Feature Flags

Control which users see which features — without redeploying code.

What Are Feature Flags?

Feature flags let you control which version of a feature your users see. Instead of deploying a change and hoping it works for everyone, you wrap the change in a flag and decide exactly who should see it — by user segment, percentage, device, geography, or any other attribute you choose.

Flags are the foundation of the entire experimentation platform. Every A/B experiment is backed by a feature flag. But flags are also powerful on their own — you can use them for gradual rollouts, kill switches, and feature gating without ever running a formal experiment.

Flag Types

Every flag has a type that determines what kind of values it can return. Choose the type that best fits your use case:

TypeWhat It DoesWhen to Use It
BooleanSimple on/off toggle. Returns true or false.Feature gating, kill switches, simple A/B tests.
PercentageReturns a number between 0 and 100.Throttling, gradual exposure control, rate limiting.
StringReturns a text value like a color code, copy variant, or feature name.Multi-variant UI tests, copy experiments, theme selection.
JSONReturns structured configuration data.Complex feature configurations, layout settings, multi-parameter tests.

Flag Lifecycle

Flags move through a defined lifecycle. Understanding these states helps you manage flags across your organization:

StatusWhat It Means
DraftThe flag exists but is not active. No users are affected. Use this state while you are still configuring variations and targeting rules.
EnabledThe flag is live. Targeting rules are being applied and every evaluation is tracked. This is the active state for flags in production.
DisabledThe flag is paused. All users receive the default variation regardless of any targeting rules. Use this to quickly turn off a feature without deleting the flag.
ArchivedThe flag is no longer in use but is kept as a historical record for auditing and reference.

Variations

Every flag defines two or more variations — the different values the flag can return. Each variation has a unique key, a human-readable name, and a value that matches the flag's type.
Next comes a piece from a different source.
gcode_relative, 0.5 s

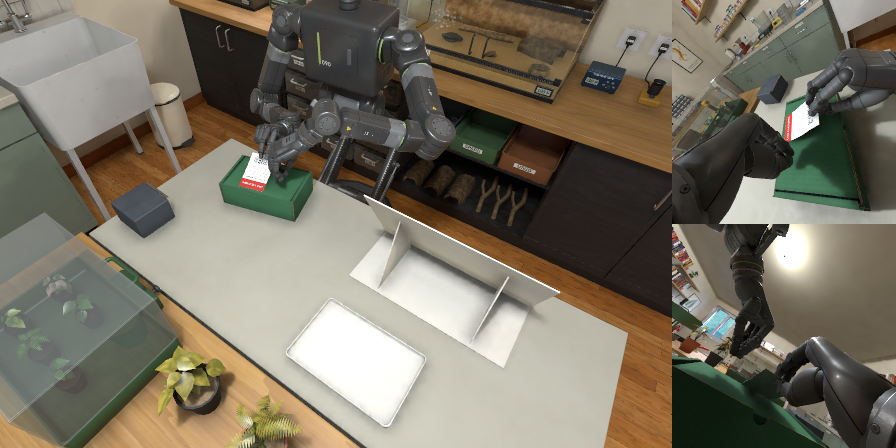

For a boolean flag, variations are typically "On" and "Off." For a string flag running a headline test, you might have variations called "Short headline," "Long headline," and "Question headline," each with a different text value.

One variation is always marked as the default. This is the value returned when no targeting rules match, when the flag is disabled, or when something goes wrong during evaluation.

Targeting Rules

Targeting rules let you show different variations to different users. Each rule has a set of conditions (all of which must match) and a traffic split across variations. Rules are evaluated in order — the first matching rule wins. If no rules match, the user gets the default variation.

What You Can Target

Condition TypeWhat It ChecksExample
SegmentWhether the user belongs to a defined audience segment.Beta testers, enterprise users, free-tier accounts.
Individual UserA specific user by their ID.Your QA team, a specific customer for a preview.
Profile AttributeA property of the user's profile.Country, subscription plan, signup date, language.
Device AttributeA property of the user's device or app.Platform (iOS/Android/Web), OS version, app version, screen size.
Flag DependencyThe current value of another feature flag.Only show variation B if the user is already seeing the new navigation.

Available Operators

When targeting by profile or device attributes, you have access to a rich set of comparison operators:

  • Equals / Not Equals — exact match on a value.
  • In / Not In — value is in (or not in) a list of options.
  • Contains / Does Not Contain — text includes a substring.
  • Starts With / Ends With — text begins or ends with a value.
  • Greater Than / Less Than — numeric comparisons.
  • Semver Greater / Semver Less / Semver Equals — version string comparisons (useful for targeting specific app versions).

How Evaluation Works

When the system evaluates a flag for a user, it follows a straightforward process:

  1. Check the flag's status. If the flag is disabled, the default variation is returned immediately — no rules are checked.
  2. Walk through targeting rules in order. Each rule's conditions are checked against the user's attributes. The first rule where all conditions match is the one that applies.
  3. Assign a variation. The matching rule's traffic split determines which variation the user gets. This assignment is deterministic — the same user always gets the same variation for a given flag, ensuring a consistent experience.
  4. Fall through to the default. If no targeting rules match, the user receives the default variation.
Assignments are deterministic because they are based on a combination of the user's identity and the flag's salt (a random seed). If you need to reshuffle all assignments — for example, after removing a variation or restarting an experiment — you can regenerate the flag's salt. This gives you a fresh random split while keeping the process fully deterministic.

Live Exposure Tracking

Every time a flag is evaluated, the result is recorded. This gives you a real-time view of how many users are seeing each variation. You can monitor the distribution over any time range to verify that your targeting rules and traffic splits are working as expected.

Exposure tracking is especially valuable when ramping up a rollout — you can confirm that the right percentage of users are seeing the new experience before increasing traffic further.

Feature flags are useful far beyond experiments. Use them as kill switches for risky features, as gates for features under development, or as configuration levers that let you change behavior without a deployment.